Mais l’histoire a montré à maintes reprises que les gains rapides de territoire finissent par céder la place à des occupations qui s’éternisent. À des actes de désobéissance civile massive et à des impasses stratégiques.

Les semaines et les mois à venir seront difficiles pour le peuple ukrainien. Poutine lui a infligé une grande douleur. Mais le peuple ukrainien a connu 30 ans d’indépendance. Il a montré à maintes reprises qu’il ne tolérera personne qui tente de faire faire marche arrière à son pays.

C’est un moment dangereux pour toute l’Europe, pour la liberté dans le monde entier. Poutine a commis une attaque contre les principes mêmes qui protègent la paix mondiale.

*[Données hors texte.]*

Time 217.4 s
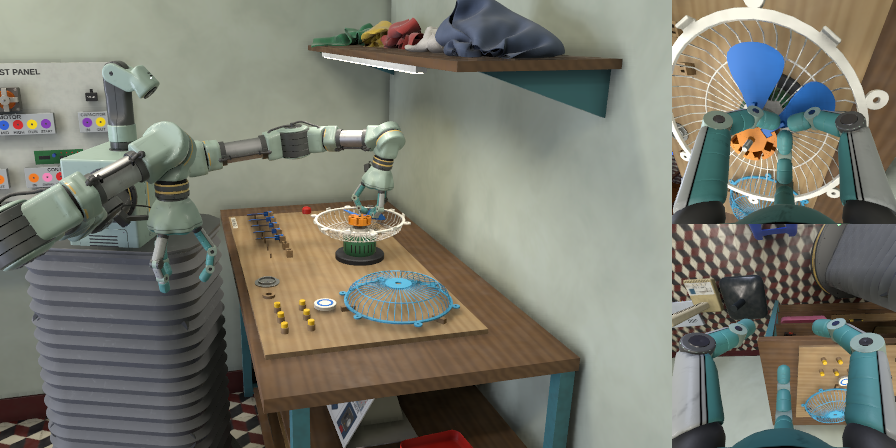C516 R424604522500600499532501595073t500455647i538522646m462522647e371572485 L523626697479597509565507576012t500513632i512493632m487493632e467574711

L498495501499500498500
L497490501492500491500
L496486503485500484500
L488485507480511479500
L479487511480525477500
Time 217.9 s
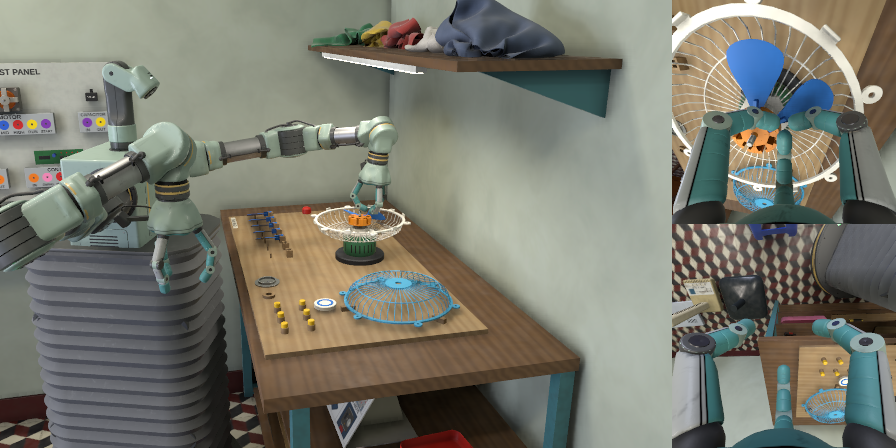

Mais, maintenant, le monde entier voit clairement les intentions de Poutine et de ses alliés du Kremlin. Il n’a jamais été question de véritables préoccupations de sécurité de leur part. Il s’est toujours agi d’une agression pure et simple. Du désir d’empire de Poutine par tous les moyens nécessaires. En intimidant les voisins de la Russie par la coercition et la corruption. En changeant les frontières par la force et en choisissant finalement une guerre sans cause.

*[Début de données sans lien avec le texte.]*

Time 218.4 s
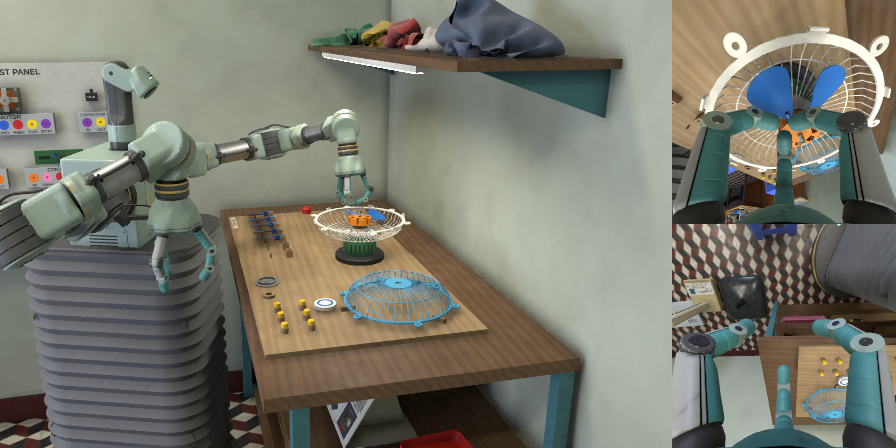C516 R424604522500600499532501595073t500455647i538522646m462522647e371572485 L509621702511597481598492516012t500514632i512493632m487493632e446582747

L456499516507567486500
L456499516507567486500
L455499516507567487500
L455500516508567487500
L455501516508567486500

Les actes de Poutine révèlent une vision sinistre de l’avenir de notre monde, où les pays prennent ce qu’ils veulent par la force.

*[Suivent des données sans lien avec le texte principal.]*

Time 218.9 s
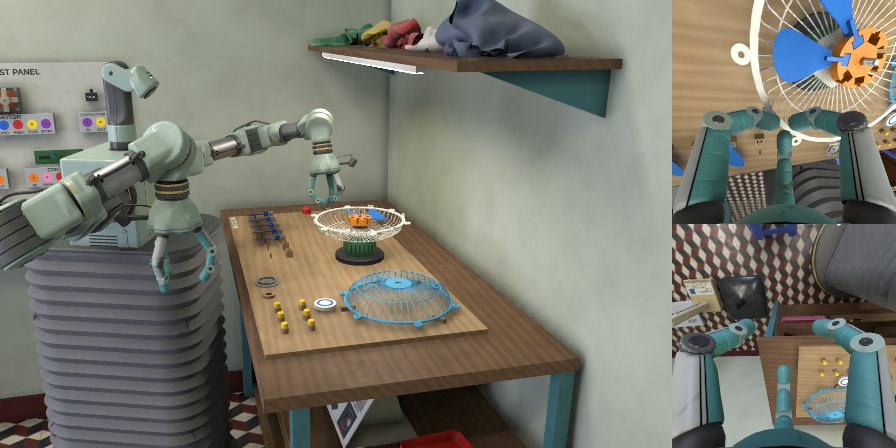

Mais c’est une vision à laquelle les États-Unis et les nations éprises de liberté s’opposeront avec tous les outils de notre puissance considérable.

Les États-Unis et leurs alliés et partenaires en sortiront plus forts, plus unis, plus déterminés et plus résolus.

L’agression de Poutine contre l’Ukraine finira par coûter très cher à la Russie sur les plans économique et stratégique. Nous allons nous en assurer. Poutine sera un paria sur la scène internationale. Tout pays qui tolère l’agression flagrante de la Russie contre l’Ukraine sera entaché par association.

Quand l’histoire de cette époque sera écrite, elle dira que le choix de Poutine de mener une guerre totalement injustifiable contre l’Ukraine aura affaibli la Russie et renforcé le reste du monde.

La liberté, la démocratie et la dignité humaine. Ce sont des forces bien plus puissantes que la peur et l’oppression. Elles ne peuvent pas être anéanties par des tyrans comme Poutine et ses armées. Elles ne peuvent pas être effacées du cœur et des espoirs des gens, quelles que soient la violence et l’intimidation imposées. Elles perdurent.

Entre la démocratie et l’autocratie, entre la souveraineté et la soumission, ne vous méprenez pas : la liberté l’emportera.

Que Dieu bénisse le peuple d’une Ukraine libre et démocratique et qu’il protège nos troupes.